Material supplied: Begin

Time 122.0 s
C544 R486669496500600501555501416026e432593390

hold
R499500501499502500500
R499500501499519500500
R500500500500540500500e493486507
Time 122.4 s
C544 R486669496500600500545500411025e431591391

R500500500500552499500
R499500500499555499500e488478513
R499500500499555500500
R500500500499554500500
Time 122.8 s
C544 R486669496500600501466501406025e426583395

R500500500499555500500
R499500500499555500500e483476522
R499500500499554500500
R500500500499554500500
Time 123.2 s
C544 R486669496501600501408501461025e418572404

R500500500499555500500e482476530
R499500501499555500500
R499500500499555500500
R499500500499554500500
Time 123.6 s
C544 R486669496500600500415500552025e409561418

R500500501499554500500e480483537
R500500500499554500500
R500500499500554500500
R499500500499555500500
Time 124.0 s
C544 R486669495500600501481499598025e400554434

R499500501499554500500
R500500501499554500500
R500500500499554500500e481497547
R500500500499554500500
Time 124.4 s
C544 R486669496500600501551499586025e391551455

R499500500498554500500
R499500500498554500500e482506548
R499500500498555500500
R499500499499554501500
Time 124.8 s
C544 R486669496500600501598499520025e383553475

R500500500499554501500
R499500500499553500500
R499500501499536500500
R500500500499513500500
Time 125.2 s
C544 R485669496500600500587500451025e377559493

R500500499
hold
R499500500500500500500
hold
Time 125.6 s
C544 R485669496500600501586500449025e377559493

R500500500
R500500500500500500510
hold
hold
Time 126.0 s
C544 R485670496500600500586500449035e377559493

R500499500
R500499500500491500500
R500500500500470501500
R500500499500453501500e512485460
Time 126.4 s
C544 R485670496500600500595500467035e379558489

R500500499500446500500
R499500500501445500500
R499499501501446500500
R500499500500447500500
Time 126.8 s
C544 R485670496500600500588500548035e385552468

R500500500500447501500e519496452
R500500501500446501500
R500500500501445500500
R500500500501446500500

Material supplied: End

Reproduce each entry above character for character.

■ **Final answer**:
Time 122.0 s
C544 R486669496500600501555501416026e432593390

hold
R499500501499502500500
R499500501499519500500
R500500500500540500500e493486507
Time 122.4 s
C544 R486669496500600500545500411025e431591391

R500500500500552499500
R499500500499555499500e488478513
R499500500499555500500
R500500500499554500500
Time 122.8 s
C544 R486669496500600501466501406025e426583395

R500500500499555500500
R499500500499555500500e483476522
R499500500499554500500
R500500500499554500500
Time 123.2 s
C544 R486669496501600501408501461025e418572404

R500500500499555500500e482476530
R499500501499555500500
R499500500499555500500
R499500500499554500500
Time 123.6 s
C544 R486669496500600500415500552025e409561418

R500500501499554500500e480483537
R500500500499554500500
R500500499500554500500
R499500500499555500500
Time 124.0 s
C544 R486669495500600501481499598025e400554434

R499500501499554500500
R500500501499554500500
R500500500499554500500e481497547
R500500500499554500500
Time 124.4 s
C544 R486669496500600501551499586025e391551455

R499500500498554500500
R499500500498554500500e482506548
R499500500498555500500
R499500499499554501500
Time 124.8 s
C544 R486669496500600501598499520025e383553475

R500500500499554501500
R499500500499553500500
R499500501499536500500
R500500500499513500500
Time 125.2 s
C544 R485669496500600500587500451025e377559493

R500500499
hold
R499500500500500500500
hold
Time 125.6 s
C544 R485669496500600501586500449025e377559493

R500500500
R500500500500500500510
hold
hold
Time 126.0 s
C544 R485670496500600500586500449035e377559493

R500499500
R500499500500491500500
R500500500500470501500
R500500499500453501500e512485460
Time 126.4 s
C544 R485670496500600500595500467035e379558489

R500500499500446500500
R499500500501445500500
R499499501501446500500
R500499500500447500500
Time 126.8 s
C544 R485670496500600500588500548035e385552468

R500500500500447501500e519496452
R500500501500446501500
R500500500501445500500
R500500500501446500500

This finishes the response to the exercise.